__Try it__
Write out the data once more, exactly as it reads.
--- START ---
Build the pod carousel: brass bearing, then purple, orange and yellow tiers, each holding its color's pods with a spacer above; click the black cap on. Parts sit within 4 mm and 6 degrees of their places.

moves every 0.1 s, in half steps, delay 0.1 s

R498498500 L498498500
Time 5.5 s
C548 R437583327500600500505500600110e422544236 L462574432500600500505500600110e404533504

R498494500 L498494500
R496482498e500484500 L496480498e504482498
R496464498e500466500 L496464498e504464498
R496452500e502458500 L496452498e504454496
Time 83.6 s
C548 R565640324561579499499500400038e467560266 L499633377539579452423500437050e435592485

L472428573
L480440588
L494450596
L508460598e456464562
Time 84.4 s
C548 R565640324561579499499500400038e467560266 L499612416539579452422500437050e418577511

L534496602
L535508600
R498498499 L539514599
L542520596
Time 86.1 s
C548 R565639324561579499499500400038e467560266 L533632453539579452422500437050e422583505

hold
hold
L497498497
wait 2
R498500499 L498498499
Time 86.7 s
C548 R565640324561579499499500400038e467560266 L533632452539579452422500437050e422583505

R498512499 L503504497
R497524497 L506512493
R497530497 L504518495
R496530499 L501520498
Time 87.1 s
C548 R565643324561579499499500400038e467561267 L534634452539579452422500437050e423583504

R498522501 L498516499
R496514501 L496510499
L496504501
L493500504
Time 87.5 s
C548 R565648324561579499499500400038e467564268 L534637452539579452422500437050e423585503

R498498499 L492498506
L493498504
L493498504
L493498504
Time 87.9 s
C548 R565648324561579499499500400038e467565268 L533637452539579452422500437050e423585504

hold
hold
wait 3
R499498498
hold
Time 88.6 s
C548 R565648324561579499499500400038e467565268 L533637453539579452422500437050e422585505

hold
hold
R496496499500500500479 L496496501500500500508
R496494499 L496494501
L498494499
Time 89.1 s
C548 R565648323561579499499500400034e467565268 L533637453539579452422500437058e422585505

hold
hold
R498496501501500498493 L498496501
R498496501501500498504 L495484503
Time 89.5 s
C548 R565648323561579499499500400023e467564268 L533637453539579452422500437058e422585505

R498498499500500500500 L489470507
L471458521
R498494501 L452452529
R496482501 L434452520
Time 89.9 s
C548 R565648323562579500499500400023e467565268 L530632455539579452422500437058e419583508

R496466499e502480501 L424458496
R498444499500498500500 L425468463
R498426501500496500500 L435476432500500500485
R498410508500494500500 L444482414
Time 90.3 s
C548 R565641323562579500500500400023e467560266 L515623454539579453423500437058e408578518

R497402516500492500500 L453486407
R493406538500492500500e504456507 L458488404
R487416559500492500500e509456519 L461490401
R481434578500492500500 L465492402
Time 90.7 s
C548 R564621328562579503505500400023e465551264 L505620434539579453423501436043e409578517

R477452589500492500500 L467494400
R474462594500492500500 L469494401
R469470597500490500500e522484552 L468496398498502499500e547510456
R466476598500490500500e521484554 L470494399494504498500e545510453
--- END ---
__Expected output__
Build the pod carousel: brass bearing, then purple, orange and yellow tiers, each holding its color's pods with a spacer above; click the black cap on. Parts sit within 4 mm and 6 degrees of their places.

moves every 0.1 s, in half steps, delay 0.1 s

R498498500 L498498500
Time 5.5 s
C548 R437583327500600500505500600110e422544236 L462574432500600500505500600110e404533504

R498494500 L498494500
R496482498e500484500 L496480498e504482498
R496464498e500466500 L496464498e504464498
R496452500e502458500 L496452498e504454496
Time 83.6 s
C548 R565640324561579499499500400038e467560266 L499633377539579452423500437050e435592485

L472428573
L480440588
L494450596
L508460598e456464562
Time 84.4 s
C548 R565640324561579499499500400038e467560266 L499612416539579452422500437050e418577511

L534496602
L535508600
R498498499 L539514599
L542520596
Time 86.1 s
C548 R565639324561579499499500400038e467560266 L533632453539579452422500437050e422583505

hold
hold
L497498497
wait 2
R498500499 L498498499
Time 86.7 s
C548 R565640324561579499499500400038e467560266 L533632452539579452422500437050e422583505

R498512499 L503504497
R497524497 L506512493
R497530497 L504518495
R496530499 L501520498
Time 87.1 s
C548 R565643324561579499499500400038e467561267 L534634452539579452422500437050e423583504

R498522501 L498516499
R496514501 L496510499
L496504501
L493500504
Time 87.5 s
C548 R565648324561579499499500400038e467564268 L534637452539579452422500437050e423585503

R498498499 L492498506
L493498504
L493498504
L493498504
Time 87.9 s
C548 R565648324561579499499500400038e467565268 L533637452539579452422500437050e423585504

hold
hold
wait 3
R499498498
hold
Time 88.6 s
C548 R565648324561579499499500400038e467565268 L533637453539579452422500437050e422585505

hold
hold
R496496499500500500479 L496496501500500500508
R496494499 L496494501
L498494499
Time 89.1 s
C548 R565648323561579499499500400034e467565268 L533637453539579452422500437058e422585505

hold
hold
R498496501501500498493 L498496501
R498496501501500498504 L495484503
Time 89.5 s
C548 R565648323561579499499500400023e467564268 L533637453539579452422500437058e422585505

R498498499500500500500 L489470507
L471458521
R498494501 L452452529
R496482501 L434452520
Time 89.9 s
C548 R565648323562579500499500400023e467565268 L530632455539579452422500437058e419583508

R496466499e502480501 L424458496
R498444499500498500500 L425468463
R498426501500496500500 L435476432500500500485
R498410508500494500500 L444482414
Time 90.3 s
C548 R565641323562579500500500400023e467560266 L515623454539579453423500437058e408578518

R497402516500492500500 L453486407
R493406538500492500500e504456507 L458488404
R487416559500492500500e509456519 L461490401
R481434578500492500500 L465492402
Time 90.7 s
C548 R564621328562579503505500400023e465551264 L505620434539579453423501436043e409578517

R477452589500492500500 L467494400
R474462594500492500500 L469494401
R469470597500490500500e522484552 L468496398498502499500e547510456
R466476598500490500500e521484554 L470494399494504498500e545510453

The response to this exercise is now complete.